Wednesday, August 18, 2010

Labyrinth

The labyrinth began as you were pushed over the edge of mere interest into free fall, landing in a clump of morbid curiosity.  The meaning was clear:  You had to find where this would take you.  A character--Ben Coleman--had already assumed an interesting enough past that you began to feel a familiarity with him to the extent that you knew he had a promising future and a problem for which he has no hint of preparation.  At his current age, Ben has been through enough to own outright with no payments due a wariness that you see in many men of his age and position.
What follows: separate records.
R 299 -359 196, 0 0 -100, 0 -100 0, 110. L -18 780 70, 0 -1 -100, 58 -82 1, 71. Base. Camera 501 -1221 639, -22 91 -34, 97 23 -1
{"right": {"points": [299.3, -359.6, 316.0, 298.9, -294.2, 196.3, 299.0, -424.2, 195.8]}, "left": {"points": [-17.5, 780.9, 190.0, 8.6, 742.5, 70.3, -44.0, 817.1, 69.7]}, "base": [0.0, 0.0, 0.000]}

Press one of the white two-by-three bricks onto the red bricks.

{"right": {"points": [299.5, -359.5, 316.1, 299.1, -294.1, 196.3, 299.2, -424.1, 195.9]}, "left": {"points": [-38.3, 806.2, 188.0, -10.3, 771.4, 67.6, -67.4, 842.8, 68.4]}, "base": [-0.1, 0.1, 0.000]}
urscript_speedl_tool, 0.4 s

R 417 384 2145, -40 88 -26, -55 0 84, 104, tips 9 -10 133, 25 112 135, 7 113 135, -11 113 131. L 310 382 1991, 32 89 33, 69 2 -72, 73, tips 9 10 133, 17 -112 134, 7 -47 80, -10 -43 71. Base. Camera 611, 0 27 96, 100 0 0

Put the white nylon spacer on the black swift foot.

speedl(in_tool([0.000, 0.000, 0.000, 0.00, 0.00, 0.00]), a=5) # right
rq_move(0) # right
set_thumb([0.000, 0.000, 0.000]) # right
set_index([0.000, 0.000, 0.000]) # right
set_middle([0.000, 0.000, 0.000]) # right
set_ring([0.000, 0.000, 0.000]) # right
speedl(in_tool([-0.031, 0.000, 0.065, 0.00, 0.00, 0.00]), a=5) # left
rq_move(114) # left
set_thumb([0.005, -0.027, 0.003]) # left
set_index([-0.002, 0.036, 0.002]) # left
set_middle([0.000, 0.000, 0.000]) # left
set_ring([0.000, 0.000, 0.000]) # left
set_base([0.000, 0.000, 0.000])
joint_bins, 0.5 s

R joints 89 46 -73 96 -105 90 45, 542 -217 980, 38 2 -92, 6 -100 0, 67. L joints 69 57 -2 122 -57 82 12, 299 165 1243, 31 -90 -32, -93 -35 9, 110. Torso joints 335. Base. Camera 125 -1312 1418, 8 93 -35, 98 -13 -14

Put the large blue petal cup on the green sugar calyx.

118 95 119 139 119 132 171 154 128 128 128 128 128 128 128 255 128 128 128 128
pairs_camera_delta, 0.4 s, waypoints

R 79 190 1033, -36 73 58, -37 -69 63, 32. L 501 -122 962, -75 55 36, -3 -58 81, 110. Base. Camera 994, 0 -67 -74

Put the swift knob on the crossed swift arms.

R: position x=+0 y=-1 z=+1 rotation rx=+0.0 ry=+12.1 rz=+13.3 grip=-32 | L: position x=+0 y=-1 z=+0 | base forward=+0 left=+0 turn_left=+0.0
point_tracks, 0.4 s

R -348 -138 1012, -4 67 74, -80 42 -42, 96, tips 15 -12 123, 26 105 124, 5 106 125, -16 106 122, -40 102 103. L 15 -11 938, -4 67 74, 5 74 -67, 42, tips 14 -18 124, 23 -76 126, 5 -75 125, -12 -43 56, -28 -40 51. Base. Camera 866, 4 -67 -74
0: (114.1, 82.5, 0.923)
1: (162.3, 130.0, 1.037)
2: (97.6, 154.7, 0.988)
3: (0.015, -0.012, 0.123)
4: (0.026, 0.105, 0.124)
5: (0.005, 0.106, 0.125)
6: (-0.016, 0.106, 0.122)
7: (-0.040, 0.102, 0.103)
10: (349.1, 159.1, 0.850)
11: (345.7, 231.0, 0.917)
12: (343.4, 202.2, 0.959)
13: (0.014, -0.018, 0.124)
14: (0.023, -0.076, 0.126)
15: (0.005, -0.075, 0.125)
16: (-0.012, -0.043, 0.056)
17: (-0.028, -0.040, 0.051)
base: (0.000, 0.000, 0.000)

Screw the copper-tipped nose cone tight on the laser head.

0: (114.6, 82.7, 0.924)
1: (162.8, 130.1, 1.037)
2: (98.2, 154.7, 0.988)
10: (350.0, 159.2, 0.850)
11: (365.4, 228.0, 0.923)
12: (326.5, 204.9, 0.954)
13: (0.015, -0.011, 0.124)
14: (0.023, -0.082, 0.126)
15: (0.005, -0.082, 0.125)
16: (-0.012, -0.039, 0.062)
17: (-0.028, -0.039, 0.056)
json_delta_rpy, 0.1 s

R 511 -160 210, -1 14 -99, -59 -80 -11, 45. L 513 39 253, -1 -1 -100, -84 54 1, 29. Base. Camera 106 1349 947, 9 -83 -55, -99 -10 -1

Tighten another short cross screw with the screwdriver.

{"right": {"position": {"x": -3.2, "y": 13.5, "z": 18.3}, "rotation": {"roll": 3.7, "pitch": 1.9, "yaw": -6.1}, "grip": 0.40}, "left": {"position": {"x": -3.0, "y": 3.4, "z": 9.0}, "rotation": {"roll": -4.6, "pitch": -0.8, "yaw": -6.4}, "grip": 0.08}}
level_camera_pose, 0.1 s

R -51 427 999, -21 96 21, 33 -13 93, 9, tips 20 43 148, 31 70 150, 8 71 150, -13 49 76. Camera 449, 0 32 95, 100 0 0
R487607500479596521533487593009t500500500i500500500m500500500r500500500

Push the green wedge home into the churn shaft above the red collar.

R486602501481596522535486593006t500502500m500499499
At the moment, Ben's wariness has just been sent off to storage; he has just been given a performance review in a job he took to get away from the politics of the academic life.  Not only is Ben given a bump in salary, he is given a promotion.

What would all this mean if Ben did not have his wife, Emily, to share it with?  Emily and Ben are each number two mates.  Thus you have a window facing on a portion of Ben's wariness, a window that will be flung wide open when Ben phones Emily to suggest they meet at a restaurant known for its splendid cuisine and ambiance.  Ben wants to celebrate.

The labyrinth exudes more mischief and tricky passageways when you stop to wrap history and event about the armature that is Emily.  Such is her nature that when Ben calls to suggest they meet at the restaurant, she becomes convinced that Ben is going to ask her for a divorce.

Knowing that as the platform for your story, you naturally wanted to dig a bit more into Emily and how she got to where she is, which meant you had to place her in terms of family and how she "learned" to become so vulnerable.  This meant inventing a plausible situation that began more or less when she was in her early-to-mid teens, and thus you came up with Uncle Charlie, her father's brother.
This is all going on while doing edits on a nonfiction book project before sending it to your agent and focusing on her notes for the opening chapters of a novel you have in the works.  This is also in addition to another story unrelated to Ben and Emily, and Uncle Charlie, written in detailed enough notes to capture the lightning and store it in a bottle.

All of this is prologue to the fact that you are now on page sixteen of a story you believe it appropriate to call "Uncle Charlie."  And thus the theme of labyrinth, with you seeking your way out of one of these corridors to keep focused on one thing at a time, a lesson difficult enough to comprehend when you were a teen or a twenty or even a thirty, but which now seems--well, hopeless.